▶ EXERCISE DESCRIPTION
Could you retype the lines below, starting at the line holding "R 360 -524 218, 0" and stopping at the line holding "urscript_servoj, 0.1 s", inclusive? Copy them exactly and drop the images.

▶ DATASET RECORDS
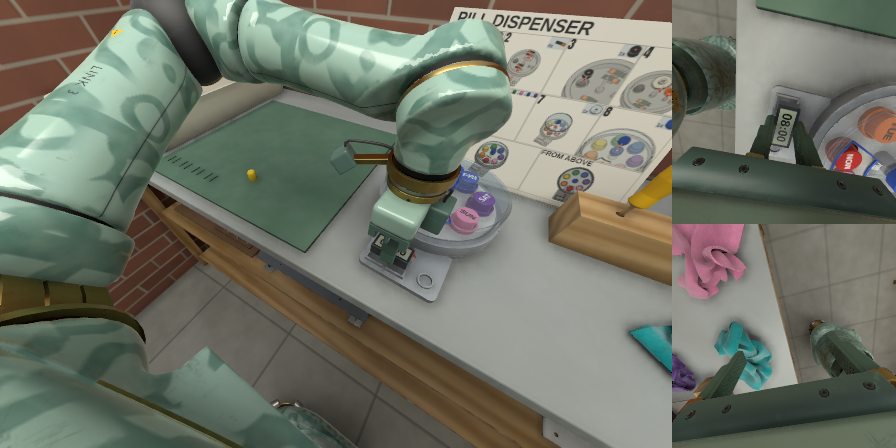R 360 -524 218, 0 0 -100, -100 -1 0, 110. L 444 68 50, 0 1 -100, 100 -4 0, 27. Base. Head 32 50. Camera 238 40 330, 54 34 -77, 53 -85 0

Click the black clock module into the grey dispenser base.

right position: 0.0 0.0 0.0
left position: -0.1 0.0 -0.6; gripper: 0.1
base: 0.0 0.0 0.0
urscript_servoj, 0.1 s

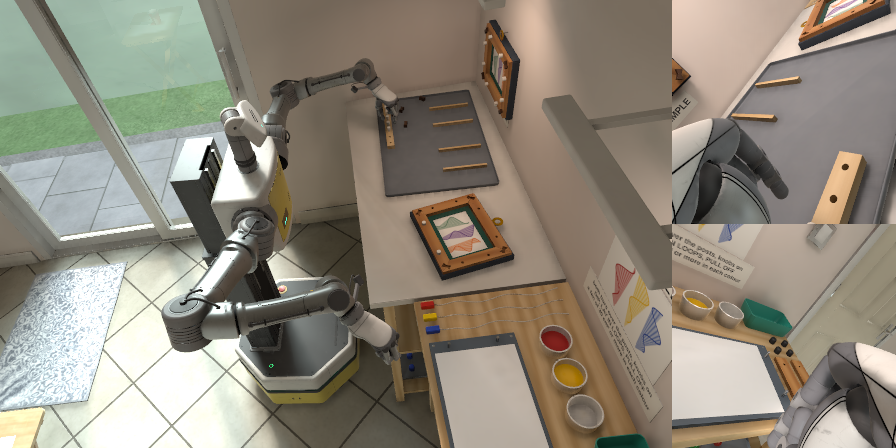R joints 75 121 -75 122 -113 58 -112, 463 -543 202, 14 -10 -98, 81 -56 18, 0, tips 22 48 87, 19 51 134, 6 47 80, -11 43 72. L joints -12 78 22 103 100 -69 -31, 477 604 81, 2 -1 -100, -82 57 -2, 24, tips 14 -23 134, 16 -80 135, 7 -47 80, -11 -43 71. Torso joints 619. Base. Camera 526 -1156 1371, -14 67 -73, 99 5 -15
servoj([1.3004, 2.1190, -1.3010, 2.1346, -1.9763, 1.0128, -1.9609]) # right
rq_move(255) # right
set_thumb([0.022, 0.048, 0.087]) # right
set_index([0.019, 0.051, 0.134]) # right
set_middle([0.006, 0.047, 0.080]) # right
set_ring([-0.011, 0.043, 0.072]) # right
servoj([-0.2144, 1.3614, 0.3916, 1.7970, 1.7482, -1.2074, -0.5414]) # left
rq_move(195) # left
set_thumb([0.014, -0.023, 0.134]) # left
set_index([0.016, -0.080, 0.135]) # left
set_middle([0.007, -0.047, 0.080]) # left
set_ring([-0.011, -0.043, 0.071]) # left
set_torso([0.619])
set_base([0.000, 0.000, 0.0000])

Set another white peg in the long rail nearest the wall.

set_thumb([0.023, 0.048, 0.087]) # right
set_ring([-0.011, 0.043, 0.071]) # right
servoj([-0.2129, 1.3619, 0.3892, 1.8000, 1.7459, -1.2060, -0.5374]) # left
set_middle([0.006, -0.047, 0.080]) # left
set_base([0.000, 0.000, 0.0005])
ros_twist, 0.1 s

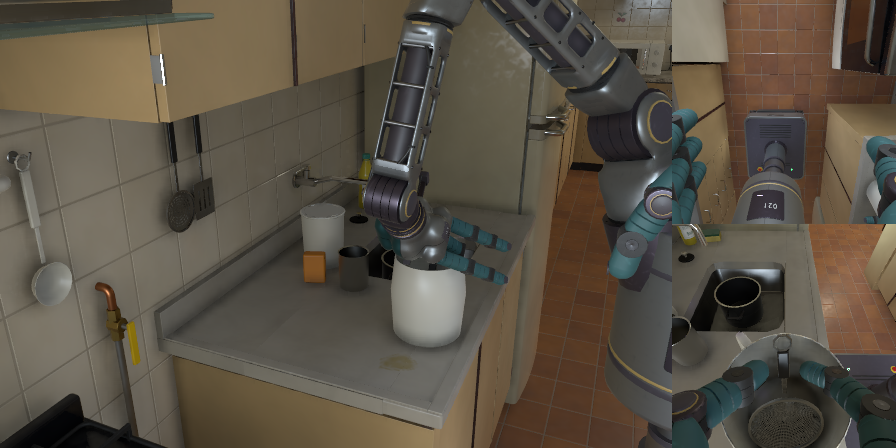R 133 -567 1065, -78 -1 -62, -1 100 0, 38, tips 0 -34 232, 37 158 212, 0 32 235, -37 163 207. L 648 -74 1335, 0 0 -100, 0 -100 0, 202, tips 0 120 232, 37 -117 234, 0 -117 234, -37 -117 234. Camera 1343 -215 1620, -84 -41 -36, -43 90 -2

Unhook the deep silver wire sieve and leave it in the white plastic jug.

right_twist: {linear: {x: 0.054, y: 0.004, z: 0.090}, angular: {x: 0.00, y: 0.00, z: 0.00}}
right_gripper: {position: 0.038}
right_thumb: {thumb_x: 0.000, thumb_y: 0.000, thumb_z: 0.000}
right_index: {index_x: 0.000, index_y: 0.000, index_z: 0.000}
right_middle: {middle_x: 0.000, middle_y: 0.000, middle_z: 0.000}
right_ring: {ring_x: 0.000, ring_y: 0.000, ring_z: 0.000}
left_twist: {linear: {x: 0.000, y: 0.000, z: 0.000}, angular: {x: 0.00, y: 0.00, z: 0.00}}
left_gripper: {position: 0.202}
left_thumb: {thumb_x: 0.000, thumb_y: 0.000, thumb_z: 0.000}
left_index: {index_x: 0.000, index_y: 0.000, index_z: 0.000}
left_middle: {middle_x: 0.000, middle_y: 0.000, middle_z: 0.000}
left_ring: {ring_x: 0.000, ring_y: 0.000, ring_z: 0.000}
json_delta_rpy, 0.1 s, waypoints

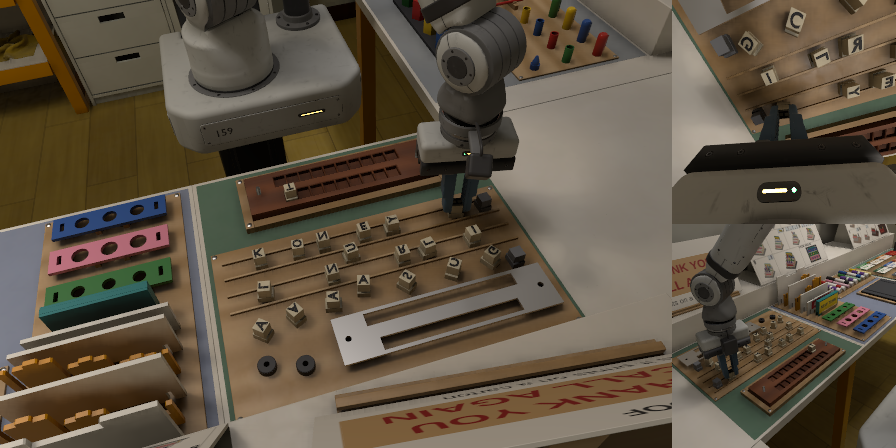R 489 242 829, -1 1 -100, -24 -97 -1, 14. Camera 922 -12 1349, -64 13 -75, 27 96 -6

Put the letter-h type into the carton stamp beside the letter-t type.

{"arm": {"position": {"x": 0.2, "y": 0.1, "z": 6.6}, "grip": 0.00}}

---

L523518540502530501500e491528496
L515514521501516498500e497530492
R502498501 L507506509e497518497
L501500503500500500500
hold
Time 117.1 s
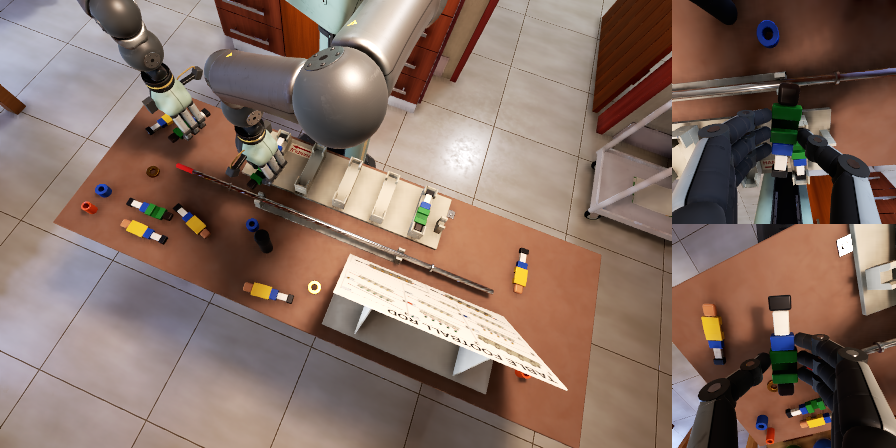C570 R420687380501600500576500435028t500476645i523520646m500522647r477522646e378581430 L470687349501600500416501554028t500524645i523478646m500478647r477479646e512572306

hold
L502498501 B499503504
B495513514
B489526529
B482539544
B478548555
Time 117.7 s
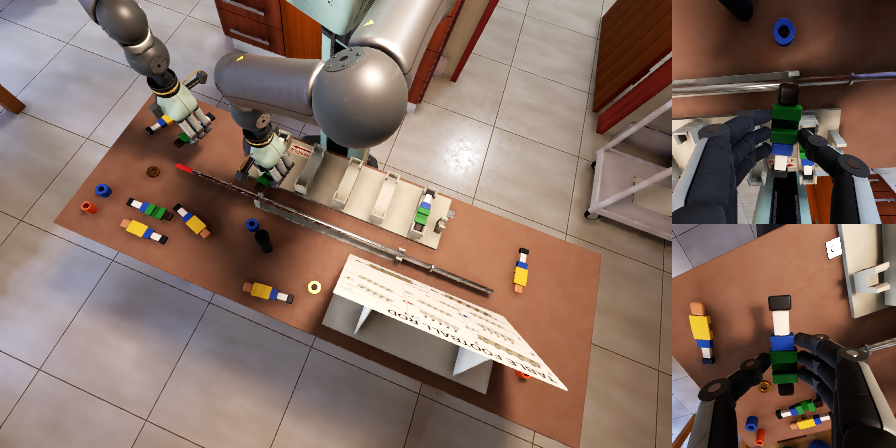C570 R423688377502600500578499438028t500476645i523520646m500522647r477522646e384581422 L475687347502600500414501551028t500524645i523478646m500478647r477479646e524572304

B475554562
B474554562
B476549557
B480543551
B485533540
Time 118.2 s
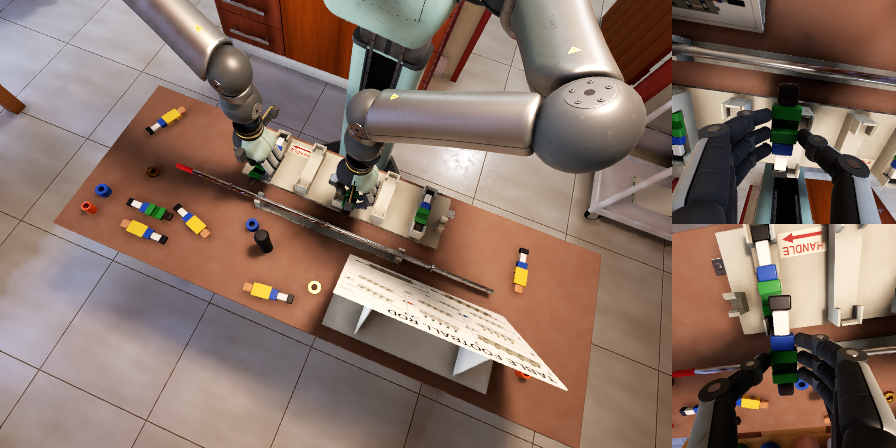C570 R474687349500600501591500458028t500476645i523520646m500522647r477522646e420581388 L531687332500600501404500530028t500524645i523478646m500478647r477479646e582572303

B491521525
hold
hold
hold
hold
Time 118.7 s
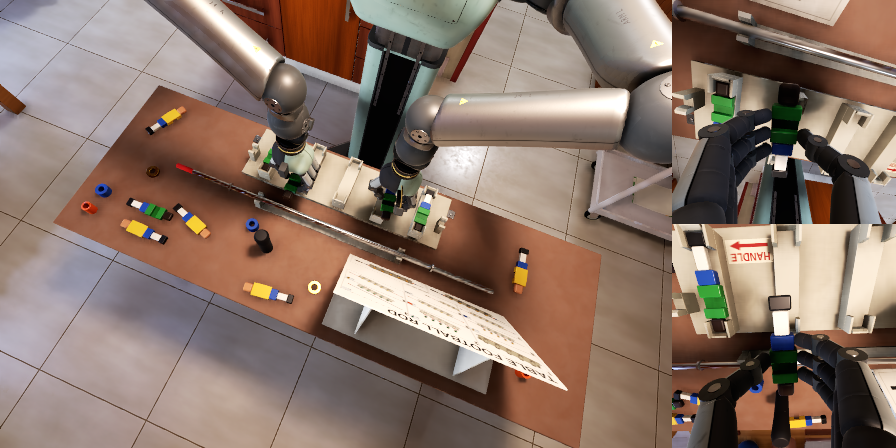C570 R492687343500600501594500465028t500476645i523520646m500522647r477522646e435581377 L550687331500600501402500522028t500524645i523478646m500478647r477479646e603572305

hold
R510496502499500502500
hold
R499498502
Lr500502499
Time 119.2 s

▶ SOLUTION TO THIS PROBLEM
R 360 -524 218, 0 0 -100, -100 -1 0, 110. L 444 68 50, 0 1 -100, 100 -4 0, 27. Base. Head 32 50. Camera 238 40 330, 54 34 -77, 53 -85 0

Click the black clock module into the grey dispenser base.

right position: 0.0 0.0 0.0
left position: -0.1 0.0 -0.6; gripper: 0.1
base: 0.0 0.0 0.0
urscript_servoj, 0.1 s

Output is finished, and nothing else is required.